My hypothesis was that the silk fibroin primed seeds would have a higher rate of germination than the other primed groups and that the silk sericin primed seeds would have the longest radicles of the other groups.

In my project, Silk Fibroin Seed Priming as a Method for Improving Drought Tolerance of Lactuca sativa, I tested whether priming lettuce seeds in silk fibroin and silk sericin improves the germination rates and radicle lengths of the seeds under both drought stress and normal conditions.
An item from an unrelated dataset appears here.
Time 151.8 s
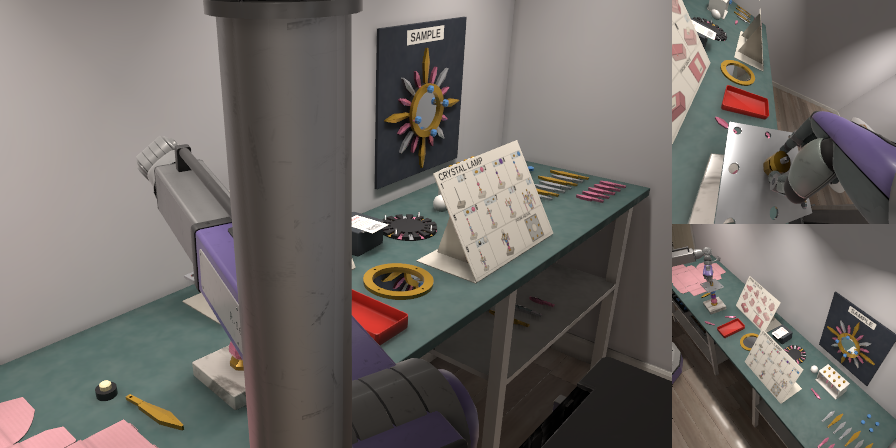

The silk fibroin was extracted using the Ajisawa silk fibroin degumming method, which included boiling the silk cocoons in a dilute sodium carbonate solution and solubilizing the dried silk fibers in the Ajisawa reagent, which consists of calcium chloride, ethanol, and water. The seeds are primed by soaking the ethanol-sterilized seeds in the appropriate priming solution for 12 hours. The primed seeds are placed between two pieces of filter paper and are considered to be germinated when at least a 2-millimeter-long radicle emerges from the seed coat. The drought stress is induced through soaking the filter papers with 10% polyethylene glycol (PEG) solution rather than distilled water as it creates an osmotic potential, which mimics drought conditions. The terminal germination count is identified 8 days after the germination procedure is initiated.

The results from my petri-dish germination experiment show that there is a statistically significant difference between the radicle lengths of seeds that were sericin primed in drought conditions compared to the silk fibroin primed seeds group and hydroprimed seed group under drought stress. However, the silk fibroin primed seeds in drought conditions did not have a significantly higher germination rate than the other primed seeds groups, according to an ANOVA test with post-hoc Tukey HSD test. Moreover, the sericin primed seeds in drought had higher germination rates than both the hydroprimed and silk fibroin primed seed groups.

A future study I am interested in pursuing is testing whether a silk fibroin coating of lettuce leaves can increase heat tolerance due to its hydrophobic properties.